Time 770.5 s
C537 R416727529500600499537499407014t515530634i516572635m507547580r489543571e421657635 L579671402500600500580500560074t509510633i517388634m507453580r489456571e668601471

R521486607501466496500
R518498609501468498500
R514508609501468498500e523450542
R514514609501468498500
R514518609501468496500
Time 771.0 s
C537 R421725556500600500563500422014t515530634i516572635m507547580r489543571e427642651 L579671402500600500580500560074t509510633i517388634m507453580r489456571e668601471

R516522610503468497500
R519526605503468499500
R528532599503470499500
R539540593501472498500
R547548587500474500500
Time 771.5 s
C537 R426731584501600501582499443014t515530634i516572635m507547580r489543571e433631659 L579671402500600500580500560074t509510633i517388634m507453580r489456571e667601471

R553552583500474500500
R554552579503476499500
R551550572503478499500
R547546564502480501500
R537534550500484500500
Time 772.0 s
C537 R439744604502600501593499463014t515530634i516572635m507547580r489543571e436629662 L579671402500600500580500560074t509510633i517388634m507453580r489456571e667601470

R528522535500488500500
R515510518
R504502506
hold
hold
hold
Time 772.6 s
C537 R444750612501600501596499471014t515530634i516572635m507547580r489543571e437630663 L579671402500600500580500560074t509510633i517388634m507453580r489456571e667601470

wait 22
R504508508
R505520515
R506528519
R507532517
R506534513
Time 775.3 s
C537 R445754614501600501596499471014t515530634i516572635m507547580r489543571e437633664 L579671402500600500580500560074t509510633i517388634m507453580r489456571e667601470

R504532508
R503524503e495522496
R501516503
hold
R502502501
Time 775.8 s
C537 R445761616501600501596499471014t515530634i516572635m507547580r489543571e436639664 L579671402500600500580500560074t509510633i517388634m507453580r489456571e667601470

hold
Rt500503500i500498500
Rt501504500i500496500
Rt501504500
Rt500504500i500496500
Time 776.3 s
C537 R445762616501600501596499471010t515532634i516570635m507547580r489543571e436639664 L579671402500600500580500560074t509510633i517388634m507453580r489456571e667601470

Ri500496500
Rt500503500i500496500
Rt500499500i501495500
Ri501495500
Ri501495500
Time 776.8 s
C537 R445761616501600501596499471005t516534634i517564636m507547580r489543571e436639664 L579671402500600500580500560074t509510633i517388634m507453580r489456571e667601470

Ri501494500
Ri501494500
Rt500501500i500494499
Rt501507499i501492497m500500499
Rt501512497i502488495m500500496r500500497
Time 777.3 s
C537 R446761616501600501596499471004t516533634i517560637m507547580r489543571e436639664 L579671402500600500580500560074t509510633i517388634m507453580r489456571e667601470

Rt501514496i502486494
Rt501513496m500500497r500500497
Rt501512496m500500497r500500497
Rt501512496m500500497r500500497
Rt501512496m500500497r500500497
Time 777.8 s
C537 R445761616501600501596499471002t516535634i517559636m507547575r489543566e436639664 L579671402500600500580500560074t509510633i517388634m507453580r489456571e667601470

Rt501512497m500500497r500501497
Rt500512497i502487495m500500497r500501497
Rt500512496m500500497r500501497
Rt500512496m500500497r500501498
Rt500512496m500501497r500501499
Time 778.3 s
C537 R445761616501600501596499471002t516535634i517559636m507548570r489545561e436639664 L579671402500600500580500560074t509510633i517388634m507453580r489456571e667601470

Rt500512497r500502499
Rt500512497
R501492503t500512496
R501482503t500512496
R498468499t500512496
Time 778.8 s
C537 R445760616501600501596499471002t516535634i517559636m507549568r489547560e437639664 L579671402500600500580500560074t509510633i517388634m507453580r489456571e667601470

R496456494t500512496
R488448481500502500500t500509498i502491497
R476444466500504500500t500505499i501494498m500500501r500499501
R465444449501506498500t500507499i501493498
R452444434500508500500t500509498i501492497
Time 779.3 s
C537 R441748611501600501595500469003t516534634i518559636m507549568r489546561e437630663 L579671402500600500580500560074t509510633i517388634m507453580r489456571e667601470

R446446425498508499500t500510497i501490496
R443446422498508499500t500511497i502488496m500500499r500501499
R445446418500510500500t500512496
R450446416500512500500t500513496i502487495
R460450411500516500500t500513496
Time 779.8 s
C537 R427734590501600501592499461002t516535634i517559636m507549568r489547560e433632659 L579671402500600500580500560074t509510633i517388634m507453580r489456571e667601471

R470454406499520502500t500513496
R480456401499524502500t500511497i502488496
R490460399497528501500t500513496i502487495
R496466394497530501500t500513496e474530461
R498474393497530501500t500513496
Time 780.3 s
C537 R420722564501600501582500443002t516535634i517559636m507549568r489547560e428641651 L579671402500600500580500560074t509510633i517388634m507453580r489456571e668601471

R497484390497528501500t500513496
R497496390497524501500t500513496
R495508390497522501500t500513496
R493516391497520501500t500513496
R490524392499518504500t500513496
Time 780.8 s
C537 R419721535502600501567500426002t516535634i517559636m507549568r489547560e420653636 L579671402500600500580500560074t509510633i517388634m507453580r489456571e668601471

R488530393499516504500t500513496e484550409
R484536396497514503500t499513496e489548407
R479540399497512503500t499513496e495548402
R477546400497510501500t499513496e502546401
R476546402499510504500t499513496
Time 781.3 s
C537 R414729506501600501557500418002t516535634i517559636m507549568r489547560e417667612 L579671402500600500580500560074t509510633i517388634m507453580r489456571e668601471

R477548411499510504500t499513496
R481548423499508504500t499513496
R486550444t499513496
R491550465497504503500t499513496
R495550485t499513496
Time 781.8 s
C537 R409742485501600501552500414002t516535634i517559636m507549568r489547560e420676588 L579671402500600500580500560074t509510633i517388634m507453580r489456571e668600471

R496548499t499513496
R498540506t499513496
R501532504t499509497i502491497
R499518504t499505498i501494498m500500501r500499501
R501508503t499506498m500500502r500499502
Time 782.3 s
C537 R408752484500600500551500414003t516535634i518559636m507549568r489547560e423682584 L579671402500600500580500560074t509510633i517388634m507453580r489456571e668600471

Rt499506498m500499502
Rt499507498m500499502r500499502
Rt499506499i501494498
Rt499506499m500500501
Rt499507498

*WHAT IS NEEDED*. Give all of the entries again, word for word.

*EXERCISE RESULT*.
Time 770.5 s
C537 R416727529500600499537499407014t515530634i516572635m507547580r489543571e421657635 L579671402500600500580500560074t509510633i517388634m507453580r489456571e668601471

R521486607501466496500
R518498609501468498500
R514508609501468498500e523450542
R514514609501468498500
R514518609501468496500
Time 771.0 s
C537 R421725556500600500563500422014t515530634i516572635m507547580r489543571e427642651 L579671402500600500580500560074t509510633i517388634m507453580r489456571e668601471

R516522610503468497500
R519526605503468499500
R528532599503470499500
R539540593501472498500
R547548587500474500500
Time 771.5 s
C537 R426731584501600501582499443014t515530634i516572635m507547580r489543571e433631659 L579671402500600500580500560074t509510633i517388634m507453580r489456571e667601471

R553552583500474500500
R554552579503476499500
R551550572503478499500
R547546564502480501500
R537534550500484500500
Time 772.0 s
C537 R439744604502600501593499463014t515530634i516572635m507547580r489543571e436629662 L579671402500600500580500560074t509510633i517388634m507453580r489456571e667601470

R528522535500488500500
R515510518
R504502506
hold
hold
hold
Time 772.6 s
C537 R444750612501600501596499471014t515530634i516572635m507547580r489543571e437630663 L579671402500600500580500560074t509510633i517388634m507453580r489456571e667601470

wait 22
R504508508
R505520515
R506528519
R507532517
R506534513
Time 775.3 s
C537 R445754614501600501596499471014t515530634i516572635m507547580r489543571e437633664 L579671402500600500580500560074t509510633i517388634m507453580r489456571e667601470

R504532508
R503524503e495522496
R501516503
hold
R502502501
Time 775.8 s
C537 R445761616501600501596499471014t515530634i516572635m507547580r489543571e436639664 L579671402500600500580500560074t509510633i517388634m507453580r489456571e667601470

hold
Rt500503500i500498500
Rt501504500i500496500
Rt501504500
Rt500504500i500496500
Time 776.3 s
C537 R445762616501600501596499471010t515532634i516570635m507547580r489543571e436639664 L579671402500600500580500560074t509510633i517388634m507453580r489456571e667601470

Ri500496500
Rt500503500i500496500
Rt500499500i501495500
Ri501495500
Ri501495500
Time 776.8 s
C537 R445761616501600501596499471005t516534634i517564636m507547580r489543571e436639664 L579671402500600500580500560074t509510633i517388634m507453580r489456571e667601470

Ri501494500
Ri501494500
Rt500501500i500494499
Rt501507499i501492497m500500499
Rt501512497i502488495m500500496r500500497
Time 777.3 s
C537 R446761616501600501596499471004t516533634i517560637m507547580r489543571e436639664 L579671402500600500580500560074t509510633i517388634m507453580r489456571e667601470

Rt501514496i502486494
Rt501513496m500500497r500500497
Rt501512496m500500497r500500497
Rt501512496m500500497r500500497
Rt501512496m500500497r500500497
Time 777.8 s
C537 R445761616501600501596499471002t516535634i517559636m507547575r489543566e436639664 L579671402500600500580500560074t509510633i517388634m507453580r489456571e667601470

Rt501512497m500500497r500501497
Rt500512497i502487495m500500497r500501497
Rt500512496m500500497r500501497
Rt500512496m500500497r500501498
Rt500512496m500501497r500501499
Time 778.3 s
C537 R445761616501600501596499471002t516535634i517559636m507548570r489545561e436639664 L579671402500600500580500560074t509510633i517388634m507453580r489456571e667601470

Rt500512497r500502499
Rt500512497
R501492503t500512496
R501482503t500512496
R498468499t500512496
Time 778.8 s
C537 R445760616501600501596499471002t516535634i517559636m507549568r489547560e437639664 L579671402500600500580500560074t509510633i517388634m507453580r489456571e667601470

R496456494t500512496
R488448481500502500500t500509498i502491497
R476444466500504500500t500505499i501494498m500500501r500499501
R465444449501506498500t500507499i501493498
R452444434500508500500t500509498i501492497
Time 779.3 s
C537 R441748611501600501595500469003t516534634i518559636m507549568r489546561e437630663 L579671402500600500580500560074t509510633i517388634m507453580r489456571e667601470

R446446425498508499500t500510497i501490496
R443446422498508499500t500511497i502488496m500500499r500501499
R445446418500510500500t500512496
R450446416500512500500t500513496i502487495
R460450411500516500500t500513496
Time 779.8 s
C537 R427734590501600501592499461002t516535634i517559636m507549568r489547560e433632659 L579671402500600500580500560074t509510633i517388634m507453580r489456571e667601471

R470454406499520502500t500513496
R480456401499524502500t500511497i502488496
R490460399497528501500t500513496i502487495
R496466394497530501500t500513496e474530461
R498474393497530501500t500513496
Time 780.3 s
C537 R420722564501600501582500443002t516535634i517559636m507549568r489547560e428641651 L579671402500600500580500560074t509510633i517388634m507453580r489456571e668601471

R497484390497528501500t500513496
R497496390497524501500t500513496
R495508390497522501500t500513496
R493516391497520501500t500513496
R490524392499518504500t500513496
Time 780.8 s
C537 R419721535502600501567500426002t516535634i517559636m507549568r489547560e420653636 L579671402500600500580500560074t509510633i517388634m507453580r489456571e668601471

R488530393499516504500t500513496e484550409
R484536396497514503500t499513496e489548407
R479540399497512503500t499513496e495548402
R477546400497510501500t499513496e502546401
R476546402499510504500t499513496
Time 781.3 s
C537 R414729506501600501557500418002t516535634i517559636m507549568r489547560e417667612 L579671402500600500580500560074t509510633i517388634m507453580r489456571e668601471

R477548411499510504500t499513496
R481548423499508504500t499513496
R486550444t499513496
R491550465497504503500t499513496
R495550485t499513496
Time 781.8 s
C537 R409742485501600501552500414002t516535634i517559636m507549568r489547560e420676588 L579671402500600500580500560074t509510633i517388634m507453580r489456571e668600471

R496548499t499513496
R498540506t499513496
R501532504t499509497i502491497
R499518504t499505498i501494498m500500501r500499501
R501508503t499506498m500500502r500499502
Time 782.3 s
C537 R408752484500600500551500414003t516535634i518559636m507549568r489547560e423682584 L579671402500600500580500560074t509510633i517388634m507453580r489456571e668600471

Rt499506498m500499502
Rt499507498m500499502r500499502
Rt499506499i501494498
Rt499506499m500500501
Rt499507498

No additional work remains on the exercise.